Chaque combattant musulman, qui était dans le camp de l’ennemi, avait déjà lâché sa prise de guerre et décidait, selon sa propre vision des choses, de la mesure à suivre qui lui semblait être la meilleure. Chacun essaya par ses propres moyens de desserrer l’étau qui le menaçait. En fait, personne ne savait quoi faire en ces moments difficiles surtout après les cris de joie des Qouraysh qui annoncèrent la mort du Prophète (sallallahou ‘aleyhi wa sallam).

 

Tout bascula alors. La cohésion des rangs s’effondra et les combattants devinrent désorientés.

Dans ce désordre et cette panique générale, nombre de musulmans furent malheureusement tués sans intention volontaire par d’autres musulmans. D’autres s’enfuirent vers Médine tandis que d’autres encore pensèrent à capituler[8].

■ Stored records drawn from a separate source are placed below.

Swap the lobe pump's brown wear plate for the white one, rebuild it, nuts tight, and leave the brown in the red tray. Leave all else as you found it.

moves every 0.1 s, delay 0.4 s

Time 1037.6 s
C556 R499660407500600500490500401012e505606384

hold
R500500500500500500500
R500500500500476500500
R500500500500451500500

Ce fut une épreuve très dure à surmonter et les lions de l’Islam ne se laissèrent pas aussi facilement prendre  au piège. Après avoir non sans difficultés traversé les nuées de flèches et la multitude de sabres et de lances, ils réussirent individuellement à rejoindre le poste de commandement dès qu’ils entendirent l’appel du Prophète (sallallahou ‘aleyhi wa sallam)



[1] (1) As-Sirah al-Halabiya, t.II. p.17

[2] As-Sirah al-Halabiya, t.II. p.18. Da’irat al-Ma’arif, t.I, p.86.

[3] Sirah Ibn Hicham, t.II. p.65.

[4] Az-Zoubayr Ibn al-‘Awam (radhiyallahou ‘anhou) a pour mère Safiyah (radhiyallahou ‘anha), la tante paternelle du Prophète (sallallahou ‘aleyhi wa sallam).

[5] As-Sirah al-Halabiya, t.II. p.18

[6] Al-Bidayah wan-Nihayah, t.IV, p.17.

[7] Al-Bidayah wan-Nihayah, t.IV, p.17.

[8] Al-Bidayah wan-Nihayah, t.IV, p.23.